Preliminary Program

Intelligence Per Watt: A Study of Local Intelligence Efficiency

Avanika Narayan
Stanford University

Abstract

Large language model (LLM) queries are predominantly processed by frontier models in centralized cloud infrastructure. Rapidly growing demand strains this paradigm, and cloud providers struggle to scale infrastructure at pace. Two advances enable us to rethink this paradigm: small LMs (≤20B active parameters) now achieve competitive performance to frontier models on many tasks, and local accelerators (e.g., Apple M4 Max) can run these models at interactive latencies. This raises the question: can local inference viably redistribute demand from centralized infrastructure? To answer this, we propose Intelligence Per Watt (IPW)—task accuracy per unit power—as a metric to assess the capability and efficiency of local inference across model–accelerator pairs.

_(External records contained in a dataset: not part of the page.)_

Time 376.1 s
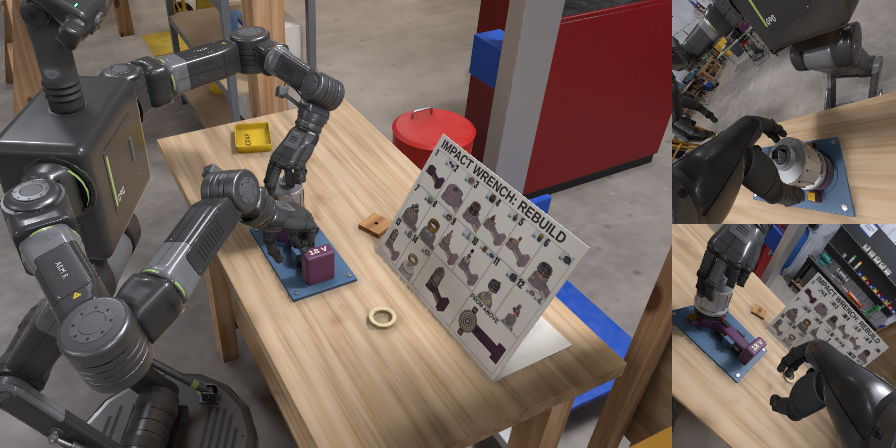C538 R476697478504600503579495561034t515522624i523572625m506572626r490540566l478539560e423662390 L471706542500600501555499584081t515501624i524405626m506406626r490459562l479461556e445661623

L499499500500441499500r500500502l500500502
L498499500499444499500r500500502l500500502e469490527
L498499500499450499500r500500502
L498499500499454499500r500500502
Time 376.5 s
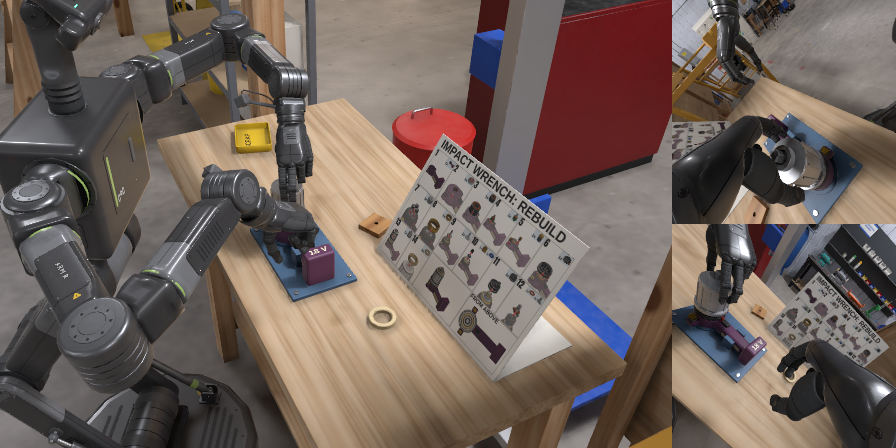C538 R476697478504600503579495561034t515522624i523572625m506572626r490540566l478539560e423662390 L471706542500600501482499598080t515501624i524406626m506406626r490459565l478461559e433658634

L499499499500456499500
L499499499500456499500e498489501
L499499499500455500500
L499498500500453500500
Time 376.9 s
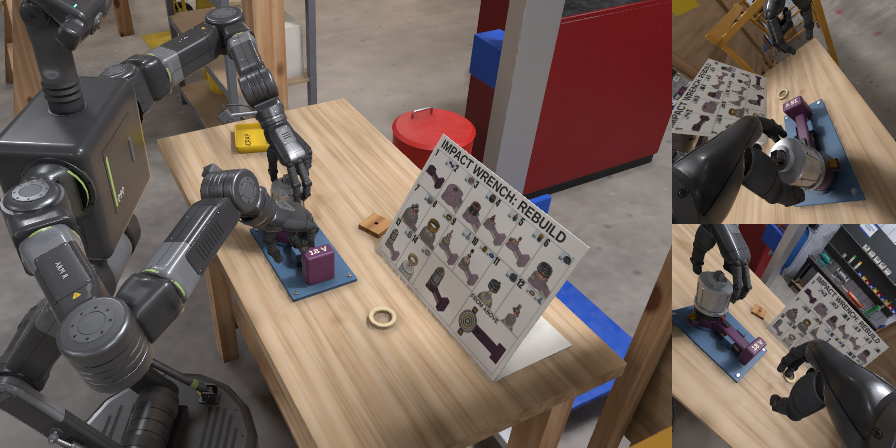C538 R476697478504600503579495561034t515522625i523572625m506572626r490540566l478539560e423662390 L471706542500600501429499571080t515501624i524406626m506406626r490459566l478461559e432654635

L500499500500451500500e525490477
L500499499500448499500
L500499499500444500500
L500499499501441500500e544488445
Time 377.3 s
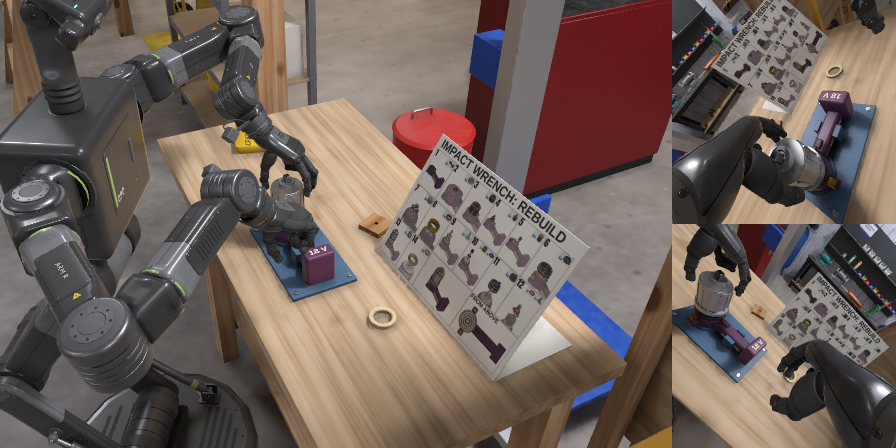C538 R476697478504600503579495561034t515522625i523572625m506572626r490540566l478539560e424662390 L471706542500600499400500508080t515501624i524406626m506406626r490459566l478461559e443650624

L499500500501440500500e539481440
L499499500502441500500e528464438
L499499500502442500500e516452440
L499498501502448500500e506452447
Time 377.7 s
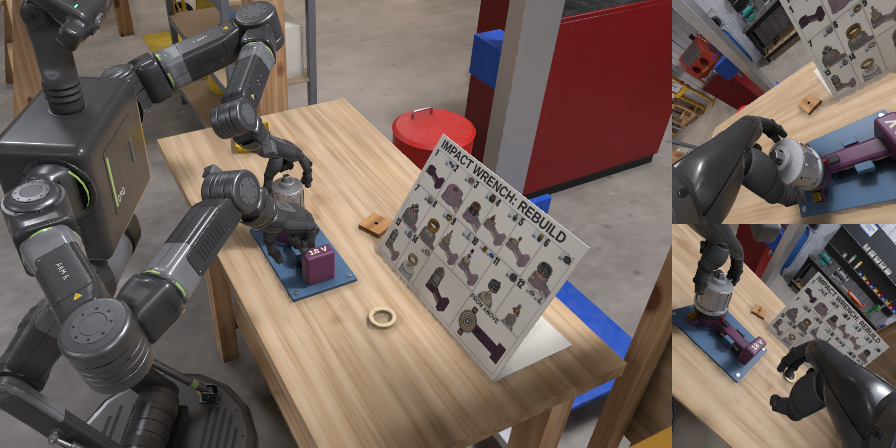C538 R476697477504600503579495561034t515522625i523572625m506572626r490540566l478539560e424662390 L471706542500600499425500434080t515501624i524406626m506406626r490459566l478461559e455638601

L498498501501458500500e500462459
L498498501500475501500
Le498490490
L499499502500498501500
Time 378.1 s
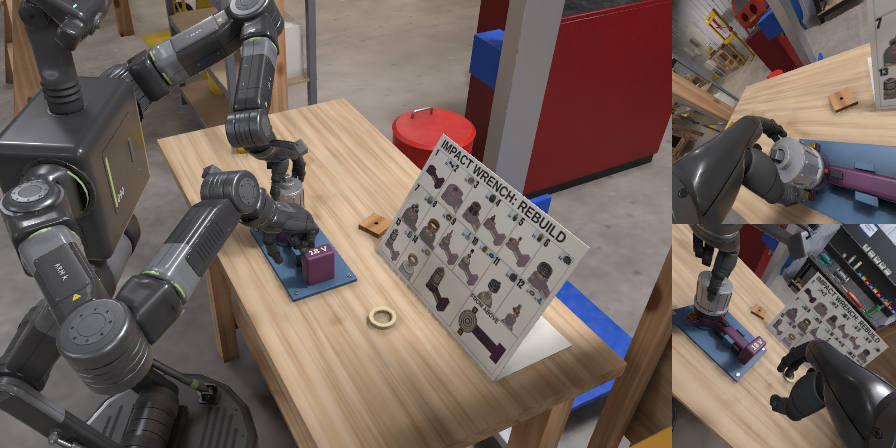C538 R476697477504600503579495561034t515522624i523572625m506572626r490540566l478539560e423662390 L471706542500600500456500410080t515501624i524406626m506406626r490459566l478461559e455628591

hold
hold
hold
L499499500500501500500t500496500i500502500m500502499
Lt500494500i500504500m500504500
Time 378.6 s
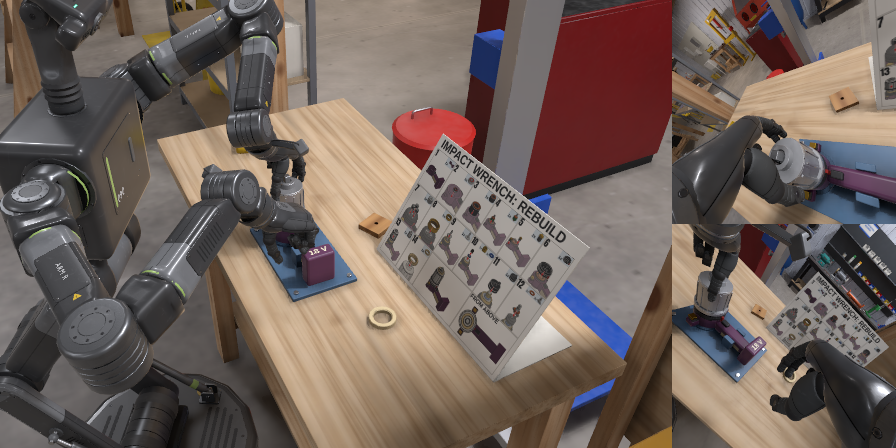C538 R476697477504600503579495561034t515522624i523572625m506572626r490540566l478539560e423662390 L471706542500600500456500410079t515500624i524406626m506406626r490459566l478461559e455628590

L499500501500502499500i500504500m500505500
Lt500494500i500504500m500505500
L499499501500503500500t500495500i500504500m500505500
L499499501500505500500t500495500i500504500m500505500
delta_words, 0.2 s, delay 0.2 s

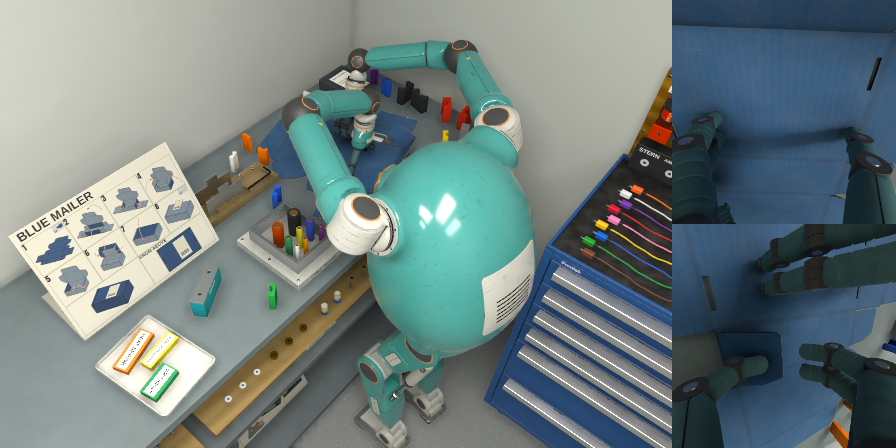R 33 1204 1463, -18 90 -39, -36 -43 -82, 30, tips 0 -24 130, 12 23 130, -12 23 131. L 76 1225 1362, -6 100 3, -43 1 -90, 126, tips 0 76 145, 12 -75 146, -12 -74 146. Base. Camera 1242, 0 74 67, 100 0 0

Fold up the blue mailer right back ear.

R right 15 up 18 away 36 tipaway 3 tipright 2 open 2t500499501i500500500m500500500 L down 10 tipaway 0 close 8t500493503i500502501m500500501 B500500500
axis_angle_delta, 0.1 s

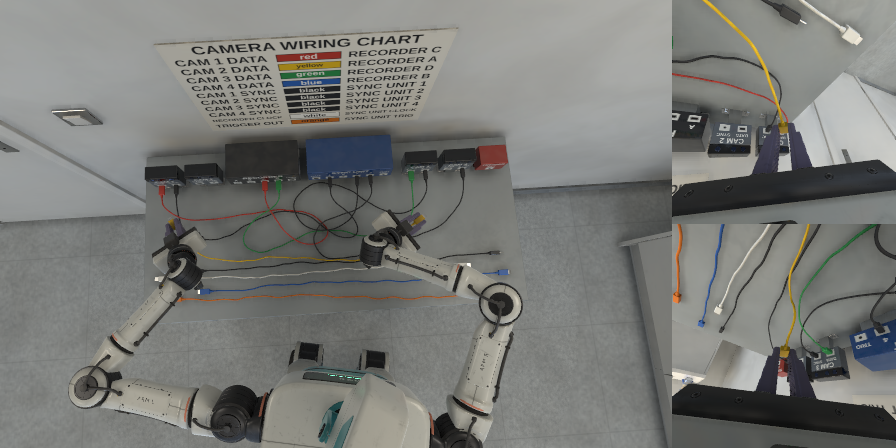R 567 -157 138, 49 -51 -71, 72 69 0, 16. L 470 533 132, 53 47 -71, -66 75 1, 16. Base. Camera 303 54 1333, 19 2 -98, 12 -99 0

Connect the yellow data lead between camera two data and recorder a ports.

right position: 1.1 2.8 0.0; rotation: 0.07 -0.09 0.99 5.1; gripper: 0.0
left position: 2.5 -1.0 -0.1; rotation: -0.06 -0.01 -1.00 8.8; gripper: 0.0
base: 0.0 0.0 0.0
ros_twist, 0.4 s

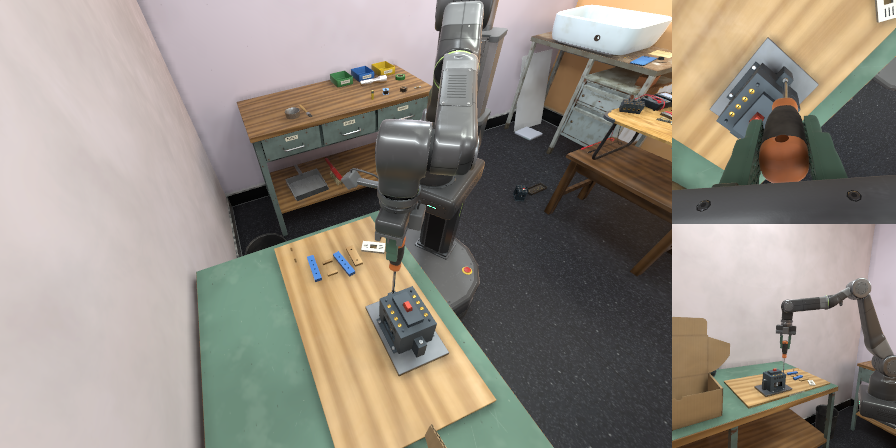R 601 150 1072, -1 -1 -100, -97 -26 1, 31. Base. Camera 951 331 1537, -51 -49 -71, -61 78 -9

We conduct a large-scale empirical study across 20+ state-of-the-art local LMs, 8 accelerators, and a representative subset of LLM traffic consisting of 1M real-world single-turn chat and reasoning queries. For each query, we measure accuracy, energy, latency, and power. Our analysis reveals three key findings: (1) Local LMs can accurately answer 88.7% of single-turn chat and reasoning queries, with variation by domain. (2) From 2023–2025, IPW improved by 5.3×, while local query coverage increased from 23.2% to 71.3%. (3) Local accelerators achieve at least 1.4× lower IPW than cloud accelerators running identical models, highlighting significant optimization headroom. These results demonstrate that local inference can meaningfully redistribute demand away from centralized infrastructure, with IPW serving as a critical metric for tracking this transition. We also release our IPW profiling harness to enable systematic intelligence-per-watt benchmarking.